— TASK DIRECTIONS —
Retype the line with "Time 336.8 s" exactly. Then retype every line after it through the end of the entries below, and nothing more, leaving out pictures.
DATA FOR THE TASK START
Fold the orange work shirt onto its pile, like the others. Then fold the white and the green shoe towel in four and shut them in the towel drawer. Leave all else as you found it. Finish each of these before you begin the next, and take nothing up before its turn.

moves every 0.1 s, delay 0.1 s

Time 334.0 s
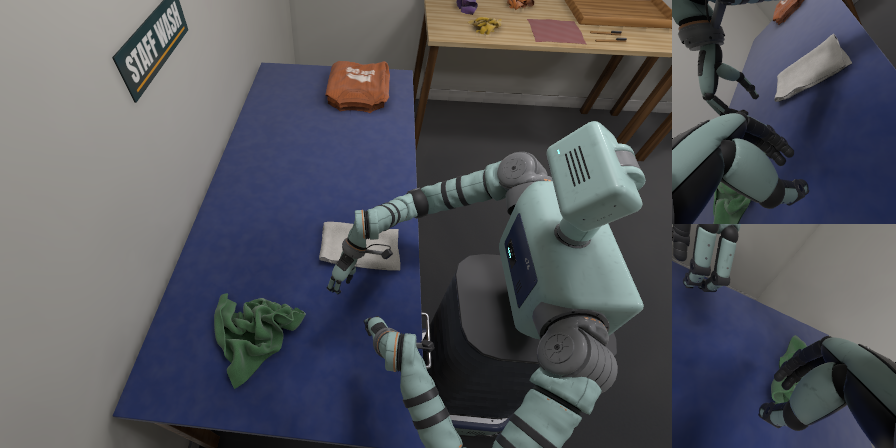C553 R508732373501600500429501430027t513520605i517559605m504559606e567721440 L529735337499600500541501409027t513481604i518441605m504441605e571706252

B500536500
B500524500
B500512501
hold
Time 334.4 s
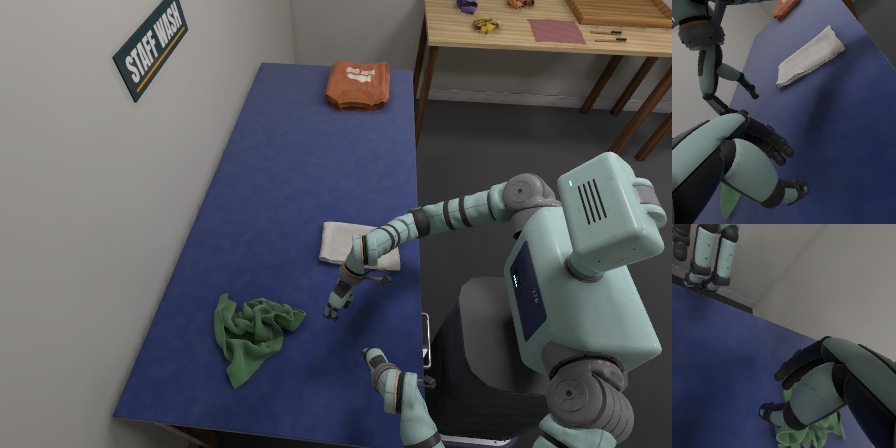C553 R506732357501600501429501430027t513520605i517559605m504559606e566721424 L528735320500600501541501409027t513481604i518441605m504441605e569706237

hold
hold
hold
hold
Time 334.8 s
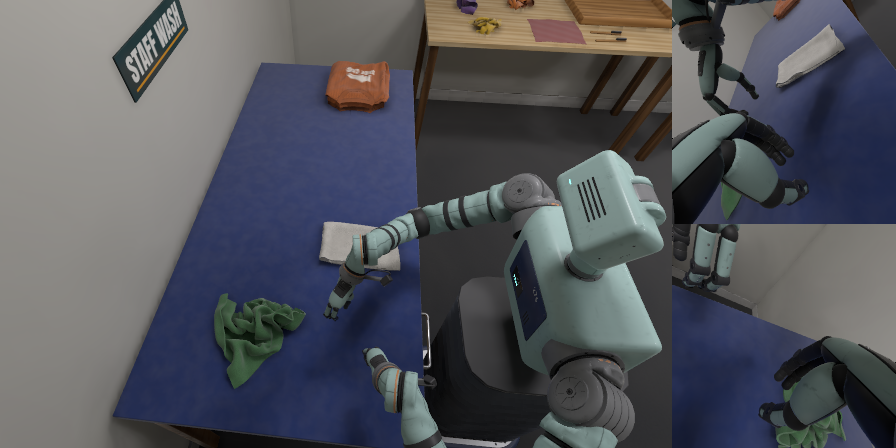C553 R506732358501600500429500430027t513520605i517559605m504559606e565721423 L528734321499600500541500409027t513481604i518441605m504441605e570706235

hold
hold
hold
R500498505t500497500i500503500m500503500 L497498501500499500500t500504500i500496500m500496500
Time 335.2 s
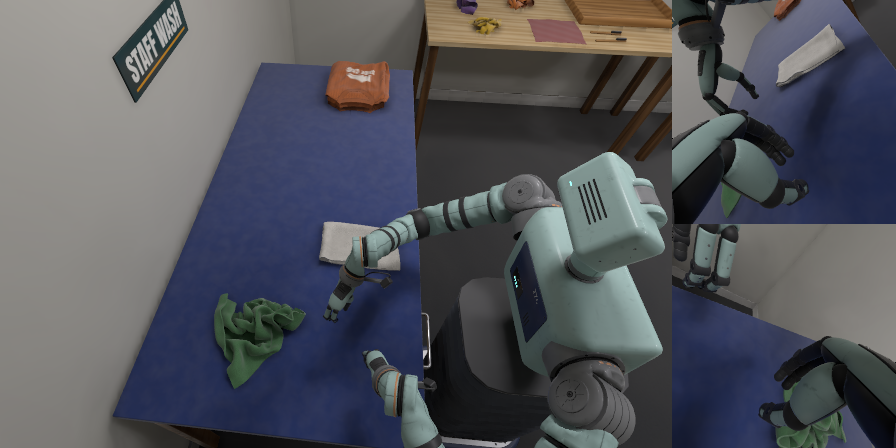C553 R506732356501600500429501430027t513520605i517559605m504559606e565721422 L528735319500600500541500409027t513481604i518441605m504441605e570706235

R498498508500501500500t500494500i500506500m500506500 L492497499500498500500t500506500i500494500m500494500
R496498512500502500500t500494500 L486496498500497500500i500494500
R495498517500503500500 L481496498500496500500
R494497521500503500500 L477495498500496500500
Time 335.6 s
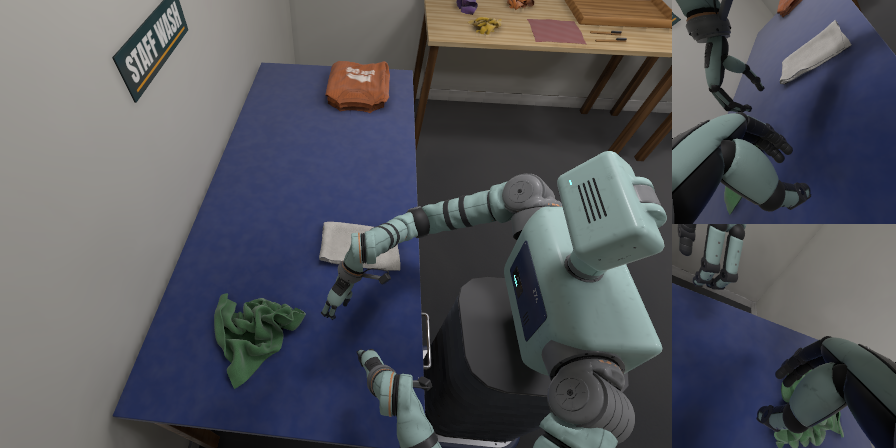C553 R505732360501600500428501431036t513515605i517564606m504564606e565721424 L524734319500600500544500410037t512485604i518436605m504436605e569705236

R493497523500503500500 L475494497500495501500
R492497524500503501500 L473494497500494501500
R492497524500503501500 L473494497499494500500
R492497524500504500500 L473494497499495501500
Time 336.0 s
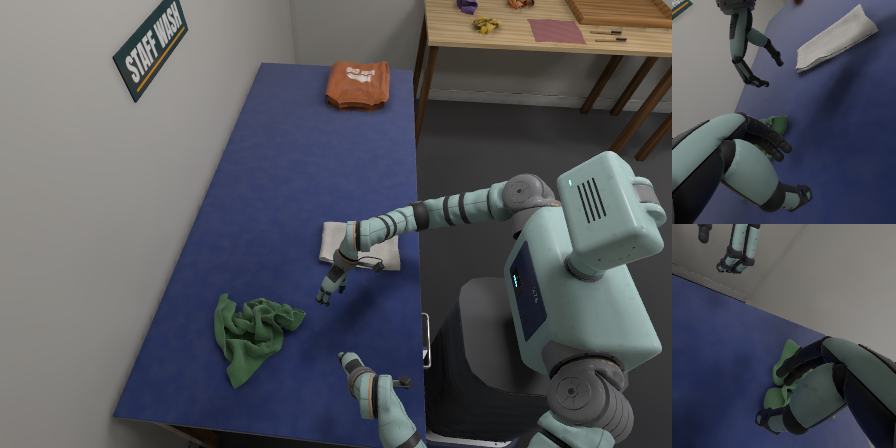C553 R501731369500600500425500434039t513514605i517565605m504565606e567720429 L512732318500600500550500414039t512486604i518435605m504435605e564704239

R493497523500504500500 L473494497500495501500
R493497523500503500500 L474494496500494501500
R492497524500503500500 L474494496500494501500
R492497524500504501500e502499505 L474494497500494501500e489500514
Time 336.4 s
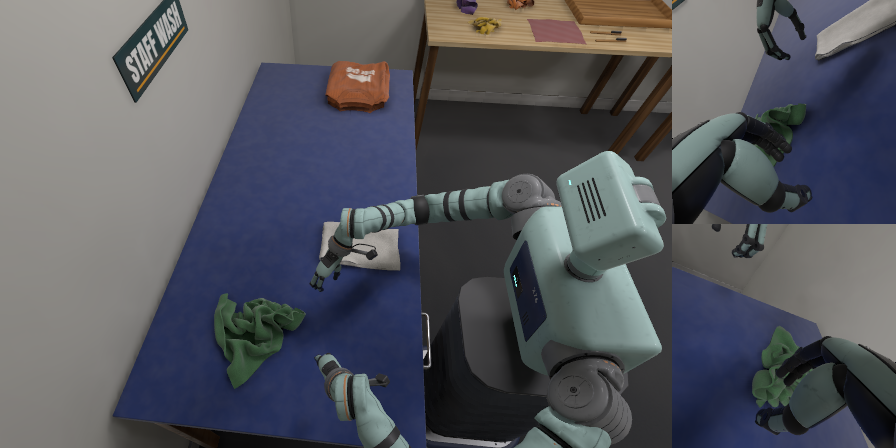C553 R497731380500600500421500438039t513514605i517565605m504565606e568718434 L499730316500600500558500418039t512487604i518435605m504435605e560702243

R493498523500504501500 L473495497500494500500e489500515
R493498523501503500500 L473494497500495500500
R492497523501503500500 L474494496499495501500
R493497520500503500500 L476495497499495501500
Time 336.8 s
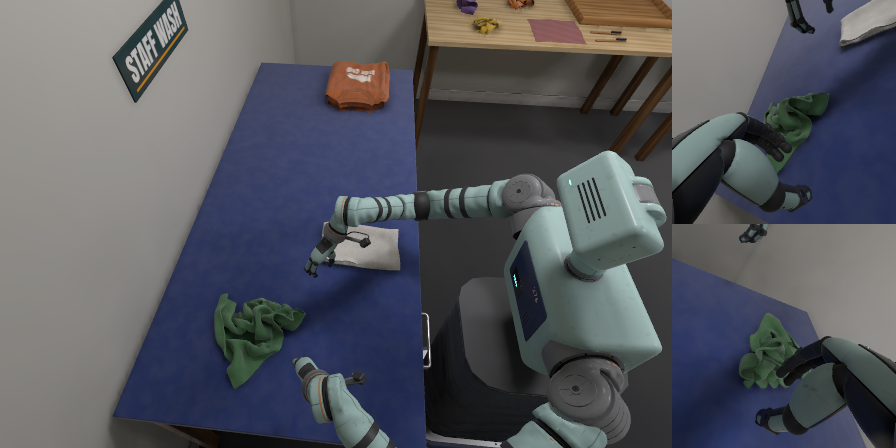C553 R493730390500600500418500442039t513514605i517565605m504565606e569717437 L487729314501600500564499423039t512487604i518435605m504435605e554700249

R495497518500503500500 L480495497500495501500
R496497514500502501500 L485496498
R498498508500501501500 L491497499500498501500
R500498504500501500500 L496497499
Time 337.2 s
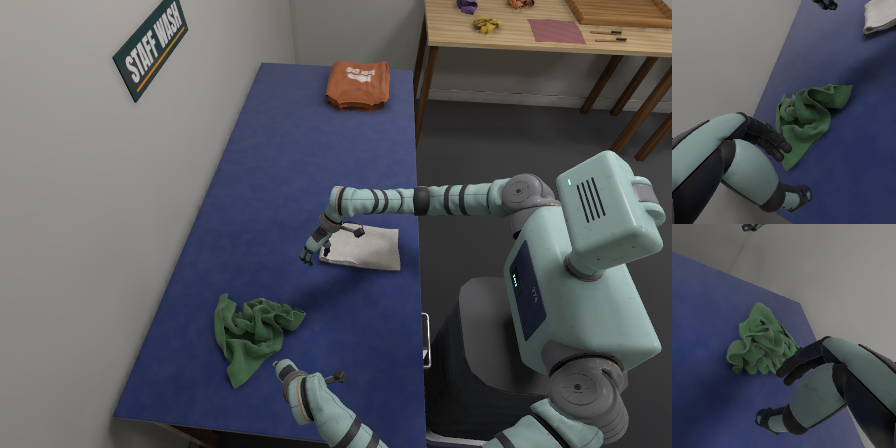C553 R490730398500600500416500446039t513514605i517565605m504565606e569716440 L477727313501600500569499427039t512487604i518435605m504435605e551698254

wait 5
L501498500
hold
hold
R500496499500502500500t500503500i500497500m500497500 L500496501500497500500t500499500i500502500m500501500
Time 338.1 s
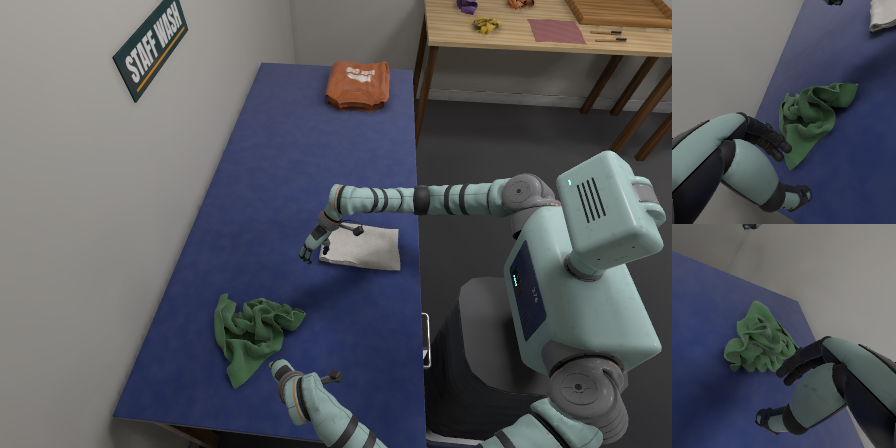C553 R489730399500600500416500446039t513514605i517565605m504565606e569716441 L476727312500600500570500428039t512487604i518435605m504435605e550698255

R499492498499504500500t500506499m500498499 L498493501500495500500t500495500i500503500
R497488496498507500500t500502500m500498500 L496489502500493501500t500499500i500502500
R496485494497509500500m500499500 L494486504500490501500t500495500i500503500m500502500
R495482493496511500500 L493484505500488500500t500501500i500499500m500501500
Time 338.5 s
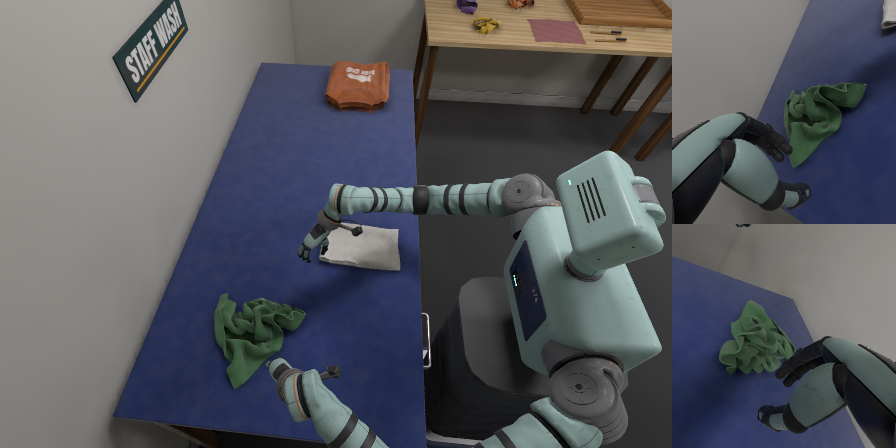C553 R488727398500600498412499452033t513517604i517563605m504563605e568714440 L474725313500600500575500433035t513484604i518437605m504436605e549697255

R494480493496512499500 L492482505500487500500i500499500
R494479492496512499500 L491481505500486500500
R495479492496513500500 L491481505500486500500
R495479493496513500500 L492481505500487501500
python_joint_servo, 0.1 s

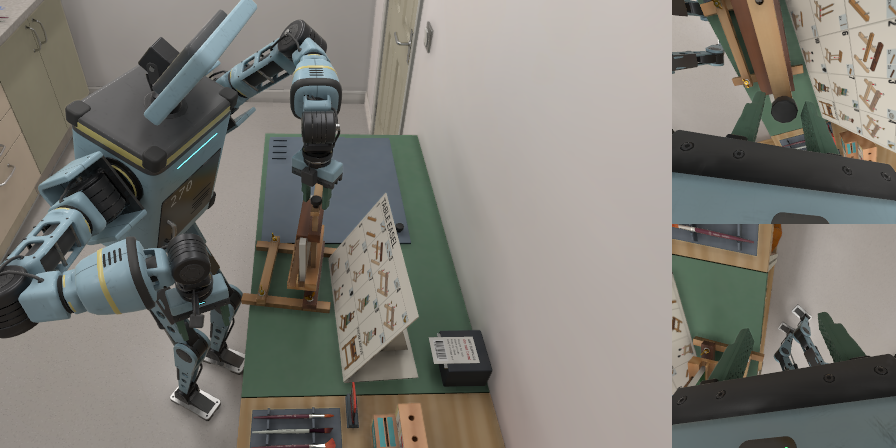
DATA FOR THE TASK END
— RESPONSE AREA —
Time 336.8 s
C553 R493730390500600500418500442039t513514605i517565605m504565606e569717437 L487729314501600500564499423039t512487604i518435605m504435605e554700249

R495497518500503500500 L480495497500495501500
R496497514500502501500 L485496498
R498498508500501501500 L491497499500498501500
R500498504500501500500 L496497499
Time 337.2 s
C553 R490730398500600500416500446039t513514605i517565605m504565606e569716440 L477727313501600500569499427039t512487604i518435605m504435605e551698254

wait 5
L501498500
hold
hold
R500496499500502500500t500503500i500497500m500497500 L500496501500497500500t500499500i500502500m500501500
Time 338.1 s
C553 R489730399500600500416500446039t513514605i517565605m504565606e569716441 L476727312500600500570500428039t512487604i518435605m504435605e550698255

R499492498499504500500t500506499m500498499 L498493501500495500500t500495500i500503500
R497488496498507500500t500502500m500498500 L496489502500493501500t500499500i500502500
R496485494497509500500m500499500 L494486504500490501500t500495500i500503500m500502500
R495482493496511500500 L493484505500488500500t500501500i500499500m500501500
Time 338.5 s
C553 R488727398500600498412499452033t513517604i517563605m504563605e568714440 L474725313500600500575500433035t513484604i518437605m504436605e549697255

R494480493496512499500 L492482505500487500500i500499500
R494479492496512499500 L491481505500486500500
R495479492496513500500 L491481505500486500500
R495479493496513500500 L492481505500487501500
python_joint_servo, 0.1 s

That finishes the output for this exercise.